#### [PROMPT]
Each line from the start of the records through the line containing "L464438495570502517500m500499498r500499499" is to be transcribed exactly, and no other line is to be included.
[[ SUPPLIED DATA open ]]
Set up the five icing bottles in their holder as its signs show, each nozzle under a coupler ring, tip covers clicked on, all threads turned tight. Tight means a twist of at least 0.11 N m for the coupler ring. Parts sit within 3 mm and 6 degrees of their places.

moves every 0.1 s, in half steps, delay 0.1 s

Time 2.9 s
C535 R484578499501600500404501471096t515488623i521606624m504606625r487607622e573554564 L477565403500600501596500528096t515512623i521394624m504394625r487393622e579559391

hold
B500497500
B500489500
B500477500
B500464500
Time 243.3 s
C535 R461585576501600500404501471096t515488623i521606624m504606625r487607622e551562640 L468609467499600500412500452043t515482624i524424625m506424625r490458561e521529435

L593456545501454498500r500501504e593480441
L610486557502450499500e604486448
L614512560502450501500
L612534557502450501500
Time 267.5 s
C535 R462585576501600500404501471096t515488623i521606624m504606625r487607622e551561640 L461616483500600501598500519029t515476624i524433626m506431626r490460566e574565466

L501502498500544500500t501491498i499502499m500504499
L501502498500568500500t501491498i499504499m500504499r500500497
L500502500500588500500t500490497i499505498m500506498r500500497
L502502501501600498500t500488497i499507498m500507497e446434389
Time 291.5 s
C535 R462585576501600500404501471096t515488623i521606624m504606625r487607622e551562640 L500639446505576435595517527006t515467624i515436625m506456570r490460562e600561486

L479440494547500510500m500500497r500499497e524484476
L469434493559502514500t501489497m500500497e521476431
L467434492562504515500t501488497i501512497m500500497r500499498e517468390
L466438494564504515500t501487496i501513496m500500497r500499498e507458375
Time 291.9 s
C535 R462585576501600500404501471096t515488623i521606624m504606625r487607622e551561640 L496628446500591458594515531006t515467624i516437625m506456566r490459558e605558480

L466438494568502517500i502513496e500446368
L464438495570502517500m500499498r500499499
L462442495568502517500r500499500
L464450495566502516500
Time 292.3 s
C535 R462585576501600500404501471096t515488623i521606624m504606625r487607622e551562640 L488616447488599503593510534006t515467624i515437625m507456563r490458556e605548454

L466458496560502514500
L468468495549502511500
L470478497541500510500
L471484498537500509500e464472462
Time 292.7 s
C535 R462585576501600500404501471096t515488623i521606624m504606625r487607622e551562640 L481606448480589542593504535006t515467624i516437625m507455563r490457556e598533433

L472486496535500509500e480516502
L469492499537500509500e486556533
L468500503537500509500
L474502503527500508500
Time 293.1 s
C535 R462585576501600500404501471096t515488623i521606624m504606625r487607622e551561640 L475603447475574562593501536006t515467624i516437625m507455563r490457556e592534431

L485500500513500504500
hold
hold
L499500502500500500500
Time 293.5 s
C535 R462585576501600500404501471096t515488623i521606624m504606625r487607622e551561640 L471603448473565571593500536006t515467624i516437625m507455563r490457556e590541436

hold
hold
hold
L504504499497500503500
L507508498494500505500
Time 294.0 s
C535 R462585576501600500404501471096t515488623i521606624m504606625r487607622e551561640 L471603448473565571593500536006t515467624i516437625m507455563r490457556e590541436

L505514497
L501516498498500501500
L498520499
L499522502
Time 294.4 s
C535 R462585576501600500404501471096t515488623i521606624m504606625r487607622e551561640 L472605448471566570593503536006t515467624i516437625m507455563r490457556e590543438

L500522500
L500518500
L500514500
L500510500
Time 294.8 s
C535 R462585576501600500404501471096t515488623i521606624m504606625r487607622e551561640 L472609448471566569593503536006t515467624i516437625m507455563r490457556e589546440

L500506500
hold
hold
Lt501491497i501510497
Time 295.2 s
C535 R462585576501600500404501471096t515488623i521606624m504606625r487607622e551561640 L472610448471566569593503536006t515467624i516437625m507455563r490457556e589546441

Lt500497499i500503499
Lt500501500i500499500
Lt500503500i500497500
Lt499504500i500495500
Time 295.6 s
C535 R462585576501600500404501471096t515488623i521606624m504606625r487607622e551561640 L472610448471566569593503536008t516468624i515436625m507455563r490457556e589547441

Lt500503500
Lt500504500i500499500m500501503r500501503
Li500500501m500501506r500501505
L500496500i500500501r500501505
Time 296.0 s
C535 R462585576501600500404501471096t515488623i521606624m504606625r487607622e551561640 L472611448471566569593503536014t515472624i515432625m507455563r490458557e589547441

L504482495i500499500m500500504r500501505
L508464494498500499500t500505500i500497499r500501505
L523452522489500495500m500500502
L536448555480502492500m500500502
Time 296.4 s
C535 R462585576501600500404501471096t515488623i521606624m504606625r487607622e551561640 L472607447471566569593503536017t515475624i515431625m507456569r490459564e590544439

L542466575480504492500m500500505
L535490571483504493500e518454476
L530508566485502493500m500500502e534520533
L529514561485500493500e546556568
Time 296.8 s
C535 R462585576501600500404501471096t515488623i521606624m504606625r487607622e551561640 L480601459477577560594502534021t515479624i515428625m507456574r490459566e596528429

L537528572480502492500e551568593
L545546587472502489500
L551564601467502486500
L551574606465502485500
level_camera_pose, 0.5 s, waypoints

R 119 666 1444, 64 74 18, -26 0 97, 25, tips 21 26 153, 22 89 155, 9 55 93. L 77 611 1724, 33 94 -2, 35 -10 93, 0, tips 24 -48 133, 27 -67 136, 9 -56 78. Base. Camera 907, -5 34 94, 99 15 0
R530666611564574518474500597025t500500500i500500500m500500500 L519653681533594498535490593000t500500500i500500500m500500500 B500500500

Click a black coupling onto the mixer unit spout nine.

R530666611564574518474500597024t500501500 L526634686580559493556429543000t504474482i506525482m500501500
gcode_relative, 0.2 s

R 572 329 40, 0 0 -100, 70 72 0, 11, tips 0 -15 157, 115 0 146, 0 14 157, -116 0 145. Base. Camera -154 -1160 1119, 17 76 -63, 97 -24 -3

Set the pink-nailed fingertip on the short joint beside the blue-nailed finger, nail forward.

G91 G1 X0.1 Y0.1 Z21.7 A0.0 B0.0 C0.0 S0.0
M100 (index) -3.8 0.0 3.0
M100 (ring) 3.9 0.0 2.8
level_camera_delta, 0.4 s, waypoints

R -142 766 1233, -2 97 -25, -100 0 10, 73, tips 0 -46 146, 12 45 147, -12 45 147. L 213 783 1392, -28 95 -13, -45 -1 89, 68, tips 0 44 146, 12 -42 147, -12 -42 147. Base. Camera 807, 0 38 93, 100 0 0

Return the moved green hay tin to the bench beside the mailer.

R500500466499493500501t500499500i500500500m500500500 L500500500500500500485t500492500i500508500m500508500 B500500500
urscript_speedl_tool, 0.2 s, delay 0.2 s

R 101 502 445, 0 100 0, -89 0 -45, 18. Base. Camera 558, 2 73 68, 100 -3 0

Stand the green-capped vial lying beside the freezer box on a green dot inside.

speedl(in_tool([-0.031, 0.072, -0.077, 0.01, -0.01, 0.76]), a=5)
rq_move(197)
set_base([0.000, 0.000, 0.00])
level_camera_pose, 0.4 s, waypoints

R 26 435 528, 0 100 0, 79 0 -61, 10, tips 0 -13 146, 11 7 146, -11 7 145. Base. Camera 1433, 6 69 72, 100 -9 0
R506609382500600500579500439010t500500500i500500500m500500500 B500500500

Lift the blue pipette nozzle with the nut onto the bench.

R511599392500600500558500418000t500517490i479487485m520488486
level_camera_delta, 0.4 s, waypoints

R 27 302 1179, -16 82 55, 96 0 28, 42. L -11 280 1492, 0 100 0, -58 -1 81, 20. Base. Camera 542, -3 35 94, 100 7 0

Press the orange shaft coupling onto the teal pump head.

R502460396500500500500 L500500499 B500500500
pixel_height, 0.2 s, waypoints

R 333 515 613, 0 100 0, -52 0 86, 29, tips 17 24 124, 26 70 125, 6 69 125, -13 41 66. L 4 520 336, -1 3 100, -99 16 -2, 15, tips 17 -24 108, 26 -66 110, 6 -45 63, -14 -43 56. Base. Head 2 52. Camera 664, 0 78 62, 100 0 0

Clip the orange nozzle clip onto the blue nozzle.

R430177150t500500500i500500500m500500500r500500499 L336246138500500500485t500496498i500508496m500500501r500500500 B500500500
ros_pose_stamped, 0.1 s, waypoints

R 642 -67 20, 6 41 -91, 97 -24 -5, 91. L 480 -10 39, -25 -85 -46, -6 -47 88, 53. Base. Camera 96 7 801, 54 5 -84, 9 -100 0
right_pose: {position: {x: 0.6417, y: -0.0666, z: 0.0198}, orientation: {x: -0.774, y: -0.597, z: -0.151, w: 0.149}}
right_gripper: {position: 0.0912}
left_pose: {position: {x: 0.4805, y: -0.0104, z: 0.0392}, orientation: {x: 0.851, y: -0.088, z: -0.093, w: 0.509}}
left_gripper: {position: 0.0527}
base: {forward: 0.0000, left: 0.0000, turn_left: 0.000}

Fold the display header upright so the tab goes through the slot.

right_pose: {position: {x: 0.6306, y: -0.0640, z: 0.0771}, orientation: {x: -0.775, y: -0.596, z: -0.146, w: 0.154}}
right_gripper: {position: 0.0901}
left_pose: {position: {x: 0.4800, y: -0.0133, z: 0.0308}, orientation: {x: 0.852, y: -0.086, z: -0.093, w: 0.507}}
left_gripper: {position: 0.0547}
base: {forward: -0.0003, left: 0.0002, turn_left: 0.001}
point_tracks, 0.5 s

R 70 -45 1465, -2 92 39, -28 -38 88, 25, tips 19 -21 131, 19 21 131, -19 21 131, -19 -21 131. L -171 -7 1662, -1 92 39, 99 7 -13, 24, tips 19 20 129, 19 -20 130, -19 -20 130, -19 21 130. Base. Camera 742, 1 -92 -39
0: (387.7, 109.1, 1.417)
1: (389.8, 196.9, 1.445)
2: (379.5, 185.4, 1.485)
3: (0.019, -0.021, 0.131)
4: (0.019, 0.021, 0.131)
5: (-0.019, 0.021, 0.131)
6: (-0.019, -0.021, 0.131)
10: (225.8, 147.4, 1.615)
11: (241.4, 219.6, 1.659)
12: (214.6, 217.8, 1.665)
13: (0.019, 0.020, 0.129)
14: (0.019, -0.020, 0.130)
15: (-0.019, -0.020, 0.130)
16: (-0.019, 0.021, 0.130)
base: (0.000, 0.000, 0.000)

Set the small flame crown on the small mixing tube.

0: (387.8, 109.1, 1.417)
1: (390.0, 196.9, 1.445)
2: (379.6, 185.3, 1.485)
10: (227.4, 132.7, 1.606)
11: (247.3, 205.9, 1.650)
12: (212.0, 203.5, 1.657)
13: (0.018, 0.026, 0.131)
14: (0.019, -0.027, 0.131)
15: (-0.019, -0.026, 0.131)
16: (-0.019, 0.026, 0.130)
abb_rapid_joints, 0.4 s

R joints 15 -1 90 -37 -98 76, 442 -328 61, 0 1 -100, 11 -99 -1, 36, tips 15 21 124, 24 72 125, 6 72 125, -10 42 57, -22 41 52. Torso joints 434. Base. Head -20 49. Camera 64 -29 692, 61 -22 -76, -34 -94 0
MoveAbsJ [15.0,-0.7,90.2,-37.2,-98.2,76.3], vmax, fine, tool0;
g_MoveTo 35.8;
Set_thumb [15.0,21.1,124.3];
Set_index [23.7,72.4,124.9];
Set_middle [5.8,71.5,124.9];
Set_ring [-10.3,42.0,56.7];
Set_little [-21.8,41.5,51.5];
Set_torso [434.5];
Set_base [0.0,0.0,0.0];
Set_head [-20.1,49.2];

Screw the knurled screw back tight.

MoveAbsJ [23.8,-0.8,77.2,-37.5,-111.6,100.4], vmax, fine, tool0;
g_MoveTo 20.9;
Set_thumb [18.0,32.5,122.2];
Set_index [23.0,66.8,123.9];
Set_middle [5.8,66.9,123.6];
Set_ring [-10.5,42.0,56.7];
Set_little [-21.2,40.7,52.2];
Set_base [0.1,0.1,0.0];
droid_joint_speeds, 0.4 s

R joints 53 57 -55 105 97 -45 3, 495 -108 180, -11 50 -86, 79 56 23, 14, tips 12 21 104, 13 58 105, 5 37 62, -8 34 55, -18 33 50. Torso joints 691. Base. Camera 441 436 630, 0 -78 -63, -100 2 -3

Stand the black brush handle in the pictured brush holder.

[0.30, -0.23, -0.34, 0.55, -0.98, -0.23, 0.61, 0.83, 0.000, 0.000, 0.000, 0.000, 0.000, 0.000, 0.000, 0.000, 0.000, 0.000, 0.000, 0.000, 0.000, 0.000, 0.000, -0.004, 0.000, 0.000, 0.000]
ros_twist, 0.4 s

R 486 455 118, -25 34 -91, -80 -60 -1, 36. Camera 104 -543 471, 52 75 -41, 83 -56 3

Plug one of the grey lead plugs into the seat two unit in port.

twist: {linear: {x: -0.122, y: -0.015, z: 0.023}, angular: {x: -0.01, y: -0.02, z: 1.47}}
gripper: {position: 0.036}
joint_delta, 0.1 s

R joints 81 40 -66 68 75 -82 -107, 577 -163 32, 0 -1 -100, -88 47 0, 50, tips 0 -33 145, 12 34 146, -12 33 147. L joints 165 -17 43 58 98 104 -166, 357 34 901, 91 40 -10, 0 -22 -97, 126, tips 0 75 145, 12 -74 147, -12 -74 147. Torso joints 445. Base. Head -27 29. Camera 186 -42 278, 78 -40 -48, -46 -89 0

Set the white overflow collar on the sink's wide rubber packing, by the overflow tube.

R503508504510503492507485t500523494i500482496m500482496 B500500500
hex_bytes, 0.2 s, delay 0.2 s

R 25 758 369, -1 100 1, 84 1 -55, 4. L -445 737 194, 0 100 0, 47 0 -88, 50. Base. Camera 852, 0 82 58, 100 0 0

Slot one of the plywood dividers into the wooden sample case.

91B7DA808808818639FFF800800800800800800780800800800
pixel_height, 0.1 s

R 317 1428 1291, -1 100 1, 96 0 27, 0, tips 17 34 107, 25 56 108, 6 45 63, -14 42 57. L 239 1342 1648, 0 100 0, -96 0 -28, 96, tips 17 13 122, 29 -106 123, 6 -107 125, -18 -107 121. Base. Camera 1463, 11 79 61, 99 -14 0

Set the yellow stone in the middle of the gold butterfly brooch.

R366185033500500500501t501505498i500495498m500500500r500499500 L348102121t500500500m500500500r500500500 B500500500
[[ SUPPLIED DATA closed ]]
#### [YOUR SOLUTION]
Set up the five icing bottles in their holder as its signs show, each nozzle under a coupler ring, tip covers clicked on, all threads turned tight. Tight means a twist of at least 0.11 N m for the coupler ring. Parts sit within 3 mm and 6 degrees of their places.

moves every 0.1 s, in half steps, delay 0.1 s

Time 2.9 s
C535 R484578499501600500404501471096t515488623i521606624m504606625r487607622e573554564 L477565403500600501596500528096t515512623i521394624m504394625r487393622e579559391

hold
B500497500
B500489500
B500477500
B500464500
Time 243.3 s
C535 R461585576501600500404501471096t515488623i521606624m504606625r487607622e551562640 L468609467499600500412500452043t515482624i524424625m506424625r490458561e521529435

L593456545501454498500r500501504e593480441
L610486557502450499500e604486448
L614512560502450501500
L612534557502450501500
Time 267.5 s
C535 R462585576501600500404501471096t515488623i521606624m504606625r487607622e551561640 L461616483500600501598500519029t515476624i524433626m506431626r490460566e574565466

L501502498500544500500t501491498i499502499m500504499
L501502498500568500500t501491498i499504499m500504499r500500497
L500502500500588500500t500490497i499505498m500506498r500500497
L502502501501600498500t500488497i499507498m500507497e446434389
Time 291.5 s
C535 R462585576501600500404501471096t515488623i521606624m504606625r487607622e551562640 L500639446505576435595517527006t515467624i515436625m506456570r490460562e600561486

L479440494547500510500m500500497r500499497e524484476
L469434493559502514500t501489497m500500497e521476431
L467434492562504515500t501488497i501512497m500500497r500499498e517468390
L466438494564504515500t501487496i501513496m500500497r500499498e507458375
Time 291.9 s
C535 R462585576501600500404501471096t515488623i521606624m504606625r487607622e551561640 L496628446500591458594515531006t515467624i516437625m506456566r490459558e605558480

L466438494568502517500i502513496e500446368
L464438495570502517500m500499498r500499499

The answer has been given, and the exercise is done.